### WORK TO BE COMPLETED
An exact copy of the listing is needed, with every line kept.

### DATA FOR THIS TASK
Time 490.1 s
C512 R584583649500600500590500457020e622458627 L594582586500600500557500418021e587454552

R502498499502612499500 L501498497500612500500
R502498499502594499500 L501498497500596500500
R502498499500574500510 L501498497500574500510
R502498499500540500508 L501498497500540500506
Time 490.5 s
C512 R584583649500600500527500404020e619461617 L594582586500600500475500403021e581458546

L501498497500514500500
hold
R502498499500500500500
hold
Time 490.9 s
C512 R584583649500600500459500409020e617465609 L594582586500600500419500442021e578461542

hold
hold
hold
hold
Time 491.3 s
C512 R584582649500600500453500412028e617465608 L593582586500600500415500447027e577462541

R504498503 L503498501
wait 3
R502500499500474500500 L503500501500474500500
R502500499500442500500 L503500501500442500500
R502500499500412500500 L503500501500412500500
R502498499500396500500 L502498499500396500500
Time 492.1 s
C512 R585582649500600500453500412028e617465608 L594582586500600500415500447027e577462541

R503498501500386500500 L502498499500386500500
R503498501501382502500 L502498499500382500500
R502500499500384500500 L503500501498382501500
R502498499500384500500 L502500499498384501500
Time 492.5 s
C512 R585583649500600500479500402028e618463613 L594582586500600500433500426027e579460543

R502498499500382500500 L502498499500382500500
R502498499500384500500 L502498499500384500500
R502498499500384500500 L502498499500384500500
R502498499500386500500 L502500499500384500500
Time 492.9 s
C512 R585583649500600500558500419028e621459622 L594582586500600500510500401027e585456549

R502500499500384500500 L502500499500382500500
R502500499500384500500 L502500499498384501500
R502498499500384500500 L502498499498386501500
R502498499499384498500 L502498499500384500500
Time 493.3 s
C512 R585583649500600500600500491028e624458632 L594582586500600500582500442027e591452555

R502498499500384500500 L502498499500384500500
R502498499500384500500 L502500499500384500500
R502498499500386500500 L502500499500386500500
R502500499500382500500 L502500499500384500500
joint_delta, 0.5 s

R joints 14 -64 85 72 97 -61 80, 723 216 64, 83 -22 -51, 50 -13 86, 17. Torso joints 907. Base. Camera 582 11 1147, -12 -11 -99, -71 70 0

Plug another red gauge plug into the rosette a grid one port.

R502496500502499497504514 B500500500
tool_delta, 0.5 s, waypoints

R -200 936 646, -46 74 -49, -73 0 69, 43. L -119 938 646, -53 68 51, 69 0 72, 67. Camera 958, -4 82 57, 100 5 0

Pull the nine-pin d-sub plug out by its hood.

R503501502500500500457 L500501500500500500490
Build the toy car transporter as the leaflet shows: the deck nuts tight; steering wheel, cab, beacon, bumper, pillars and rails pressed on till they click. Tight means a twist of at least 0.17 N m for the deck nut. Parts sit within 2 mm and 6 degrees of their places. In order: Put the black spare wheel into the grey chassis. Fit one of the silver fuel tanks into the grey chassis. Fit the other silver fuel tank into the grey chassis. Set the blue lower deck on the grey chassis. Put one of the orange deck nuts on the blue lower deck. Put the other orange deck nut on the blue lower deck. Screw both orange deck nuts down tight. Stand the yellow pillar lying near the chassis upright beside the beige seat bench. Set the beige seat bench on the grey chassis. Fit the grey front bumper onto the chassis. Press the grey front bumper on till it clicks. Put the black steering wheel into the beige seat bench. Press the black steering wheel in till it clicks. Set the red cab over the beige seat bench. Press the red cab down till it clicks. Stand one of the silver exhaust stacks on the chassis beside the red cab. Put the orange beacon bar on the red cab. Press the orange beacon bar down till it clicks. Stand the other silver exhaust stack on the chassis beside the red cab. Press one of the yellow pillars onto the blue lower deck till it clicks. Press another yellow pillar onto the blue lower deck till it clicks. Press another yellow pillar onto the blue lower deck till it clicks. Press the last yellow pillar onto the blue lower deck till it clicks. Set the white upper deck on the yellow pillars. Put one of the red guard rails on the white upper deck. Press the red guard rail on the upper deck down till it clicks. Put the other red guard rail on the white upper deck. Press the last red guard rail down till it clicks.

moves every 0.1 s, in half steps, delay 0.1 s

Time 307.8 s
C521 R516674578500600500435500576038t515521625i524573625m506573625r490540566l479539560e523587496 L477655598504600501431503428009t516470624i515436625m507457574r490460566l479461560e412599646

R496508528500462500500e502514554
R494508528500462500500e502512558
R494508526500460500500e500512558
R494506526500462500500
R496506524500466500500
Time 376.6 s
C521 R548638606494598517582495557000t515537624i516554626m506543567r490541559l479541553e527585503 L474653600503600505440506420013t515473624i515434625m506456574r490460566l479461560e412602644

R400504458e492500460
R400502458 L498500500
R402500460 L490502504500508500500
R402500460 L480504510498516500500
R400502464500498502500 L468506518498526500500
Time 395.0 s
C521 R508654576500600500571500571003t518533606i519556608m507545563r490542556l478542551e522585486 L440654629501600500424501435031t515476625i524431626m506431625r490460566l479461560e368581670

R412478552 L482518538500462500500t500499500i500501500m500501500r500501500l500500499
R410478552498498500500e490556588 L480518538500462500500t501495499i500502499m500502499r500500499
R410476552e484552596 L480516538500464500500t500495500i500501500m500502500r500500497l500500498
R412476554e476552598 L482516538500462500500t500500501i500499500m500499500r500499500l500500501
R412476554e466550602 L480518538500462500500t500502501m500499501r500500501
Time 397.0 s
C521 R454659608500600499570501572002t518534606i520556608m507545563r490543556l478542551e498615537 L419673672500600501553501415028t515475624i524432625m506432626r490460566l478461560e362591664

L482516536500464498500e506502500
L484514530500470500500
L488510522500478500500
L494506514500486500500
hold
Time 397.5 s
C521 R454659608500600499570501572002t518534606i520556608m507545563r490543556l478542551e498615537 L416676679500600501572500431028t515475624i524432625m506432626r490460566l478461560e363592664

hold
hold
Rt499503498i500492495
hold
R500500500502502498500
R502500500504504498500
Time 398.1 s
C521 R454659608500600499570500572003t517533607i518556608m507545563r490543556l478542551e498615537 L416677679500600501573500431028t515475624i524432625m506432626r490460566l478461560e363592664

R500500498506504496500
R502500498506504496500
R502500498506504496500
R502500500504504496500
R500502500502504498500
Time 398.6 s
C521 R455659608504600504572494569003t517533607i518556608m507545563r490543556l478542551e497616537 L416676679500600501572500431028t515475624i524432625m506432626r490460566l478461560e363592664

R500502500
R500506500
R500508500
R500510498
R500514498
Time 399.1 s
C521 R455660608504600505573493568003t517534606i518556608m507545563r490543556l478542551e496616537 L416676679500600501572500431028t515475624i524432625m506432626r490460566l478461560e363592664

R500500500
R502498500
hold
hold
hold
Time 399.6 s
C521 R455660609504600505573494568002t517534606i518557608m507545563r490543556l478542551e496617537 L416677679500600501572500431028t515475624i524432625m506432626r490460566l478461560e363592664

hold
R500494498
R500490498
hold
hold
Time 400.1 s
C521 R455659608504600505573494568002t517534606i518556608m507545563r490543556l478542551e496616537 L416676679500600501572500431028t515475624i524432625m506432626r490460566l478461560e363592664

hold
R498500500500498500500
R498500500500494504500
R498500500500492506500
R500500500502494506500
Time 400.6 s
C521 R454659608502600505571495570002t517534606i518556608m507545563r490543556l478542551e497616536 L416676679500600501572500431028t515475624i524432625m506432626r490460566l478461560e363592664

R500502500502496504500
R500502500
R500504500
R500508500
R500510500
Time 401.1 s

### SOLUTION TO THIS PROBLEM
Time 490.1 s
C512 R584583649500600500590500457020e622458627 L594582586500600500557500418021e587454552

R502498499502612499500 L501498497500612500500
R502498499502594499500 L501498497500596500500
R502498499500574500510 L501498497500574500510
R502498499500540500508 L501498497500540500506
Time 490.5 s
C512 R584583649500600500527500404020e619461617 L594582586500600500475500403021e581458546

L501498497500514500500
hold
R502498499500500500500
hold
Time 490.9 s
C512 R584583649500600500459500409020e617465609 L594582586500600500419500442021e578461542

hold
hold
hold
hold
Time 491.3 s
C512 R584582649500600500453500412028e617465608 L593582586500600500415500447027e577462541

R504498503 L503498501
wait 3
R502500499500474500500 L503500501500474500500
R502500499500442500500 L503500501500442500500
R502500499500412500500 L503500501500412500500
R502498499500396500500 L502498499500396500500
Time 492.1 s
C512 R585582649500600500453500412028e617465608 L594582586500600500415500447027e577462541

R503498501500386500500 L502498499500386500500
R503498501501382502500 L502498499500382500500
R502500499500384500500 L503500501498382501500
R502498499500384500500 L502500499498384501500
Time 492.5 s
C512 R585583649500600500479500402028e618463613 L594582586500600500433500426027e579460543

R502498499500382500500 L502498499500382500500
R502498499500384500500 L502498499500384500500
R502498499500384500500 L502498499500384500500
R502498499500386500500 L502500499500384500500
Time 492.9 s
C512 R585583649500600500558500419028e621459622 L594582586500600500510500401027e585456549

R502500499500384500500 L502500499500382500500
R502500499500384500500 L502500499498384501500
R502498499500384500500 L502498499498386501500
R502498499499384498500 L502498499500384500500
Time 493.3 s
C512 R585583649500600500600500491028e624458632 L594582586500600500582500442027e591452555

R502498499500384500500 L502498499500384500500
R502498499500384500500 L502500499500384500500
R502498499500386500500 L502500499500386500500
R502500499500382500500 L502500499500384500500
joint_delta, 0.5 s

R joints 14 -64 85 72 97 -61 80, 723 216 64, 83 -22 -51, 50 -13 86, 17. Torso joints 907. Base. Camera 582 11 1147, -12 -11 -99, -71 70 0

Plug another red gauge plug into the rosette a grid one port.

R502496500502499497504514 B500500500
tool_delta, 0.5 s, waypoints

R -200 936 646, -46 74 -49, -73 0 69, 43. L -119 938 646, -53 68 51, 69 0 72, 67. Camera 958, -4 82 57, 100 5 0

Pull the nine-pin d-sub plug out by its hood.

R503501502500500500457 L500501500500500500490
Build the toy car transporter as the leaflet shows: the deck nuts tight; steering wheel, cab, beacon, bumper, pillars and rails pressed on till they click. Tight means a twist of at least 0.17 N m for the deck nut. Parts sit within 2 mm and 6 degrees of their places. In order: Put the black spare wheel into the grey chassis. Fit one of the silver fuel tanks into the grey chassis. Fit the other silver fuel tank into the grey chassis. Set the blue lower deck on the grey chassis. Put one of the orange deck nuts on the blue lower deck. Put the other orange deck nut on the blue lower deck. Screw both orange deck nuts down tight. Stand the yellow pillar lying near the chassis upright beside the beige seat bench. Set the beige seat bench on the grey chassis. Fit the grey front bumper onto the chassis. Press the grey front bumper on till it clicks. Put the black steering wheel into the beige seat bench. Press the black steering wheel in till it clicks. Set the red cab over the beige seat bench. Press the red cab down till it clicks. Stand one of the silver exhaust stacks on the chassis beside the red cab. Put the orange beacon bar on the red cab. Press the orange beacon bar down till it clicks. Stand the other silver exhaust stack on the chassis beside the red cab. Press one of the yellow pillars onto the blue lower deck till it clicks. Press another yellow pillar onto the blue lower deck till it clicks. Press another yellow pillar onto the blue lower deck till it clicks. Press the last yellow pillar onto the blue lower deck till it clicks. Set the white upper deck on the yellow pillars. Put one of the red guard rails on the white upper deck. Press the red guard rail on the upper deck down till it clicks. Put the other red guard rail on the white upper deck. Press the last red guard rail down till it clicks.

moves every 0.1 s, in half steps, delay 0.1 s

Time 307.8 s
C521 R516674578500600500435500576038t515521625i524573625m506573625r490540566l479539560e523587496 L477655598504600501431503428009t516470624i515436625m507457574r490460566l479461560e412599646

R496508528500462500500e502514554
R494508528500462500500e502512558
R494508526500460500500e500512558
R494506526500462500500
R496506524500466500500
Time 376.6 s
C521 R548638606494598517582495557000t515537624i516554626m506543567r490541559l479541553e527585503 L474653600503600505440506420013t515473624i515434625m506456574r490460566l479461560e412602644

R400504458e492500460
R400502458 L498500500
R402500460 L490502504500508500500
R402500460 L480504510498516500500
R400502464500498502500 L468506518498526500500
Time 395.0 s
C521 R508654576500600500571500571003t518533606i519556608m507545563r490542556l478542551e522585486 L440654629501600500424501435031t515476625i524431626m506431625r490460566l479461560e368581670

R412478552 L482518538500462500500t500499500i500501500m500501500r500501500l500500499
R410478552498498500500e490556588 L480518538500462500500t501495499i500502499m500502499r500500499
R410476552e484552596 L480516538500464500500t500495500i500501500m500502500r500500497l500500498
R412476554e476552598 L482516538500462500500t500500501i500499500m500499500r500499500l500500501
R412476554e466550602 L480518538500462500500t500502501m500499501r500500501
Time 397.0 s
C521 R454659608500600499570501572002t518534606i520556608m507545563r490543556l478542551e498615537 L419673672500600501553501415028t515475624i524432625m506432626r490460566l478461560e362591664

L482516536500464498500e506502500
L484514530500470500500
L488510522500478500500
L494506514500486500500
hold
Time 397.5 s
C521 R454659608500600499570501572002t518534606i520556608m507545563r490543556l478542551e498615537 L416676679500600501572500431028t515475624i524432625m506432626r490460566l478461560e363592664

hold
hold
Rt499503498i500492495
hold
R500500500502502498500
R502500500504504498500
Time 398.1 s
C521 R454659608500600499570500572003t517533607i518556608m507545563r490543556l478542551e498615537 L416677679500600501573500431028t515475624i524432625m506432626r490460566l478461560e363592664

R500500498506504496500
R502500498506504496500
R502500498506504496500
R502500500504504496500
R500502500502504498500
Time 398.6 s
C521 R455659608504600504572494569003t517533607i518556608m507545563r490543556l478542551e497616537 L416676679500600501572500431028t515475624i524432625m506432626r490460566l478461560e363592664

R500502500
R500506500
R500508500
R500510498
R500514498
Time 399.1 s
C521 R455660608504600505573493568003t517534606i518556608m507545563r490543556l478542551e496616537 L416676679500600501572500431028t515475624i524432625m506432626r490460566l478461560e363592664

R500500500
R502498500
hold
hold
hold
Time 399.6 s
C521 R455660609504600505573494568002t517534606i518557608m507545563r490543556l478542551e496617537 L416677679500600501572500431028t515475624i524432625m506432626r490460566l478461560e363592664

hold
R500494498
R500490498
hold
hold
Time 400.1 s
C521 R455659608504600505573494568002t517534606i518556608m507545563r490543556l478542551e496616537 L416676679500600501572500431028t515475624i524432625m506432626r490460566l478461560e363592664

hold
R498500500500498500500
R498500500500494504500
R498500500500492506500
R500500500502494506500
Time 400.6 s
C521 R454659608502600505571495570002t517534606i518556608m507545563r490543556l478542551e497616536 L416676679500600501572500431028t515475624i524432625m506432626r490460566l478461560e363592664

R500502500502496504500
R500502500
R500504500
R500508500
R500510500
Time 401.1 s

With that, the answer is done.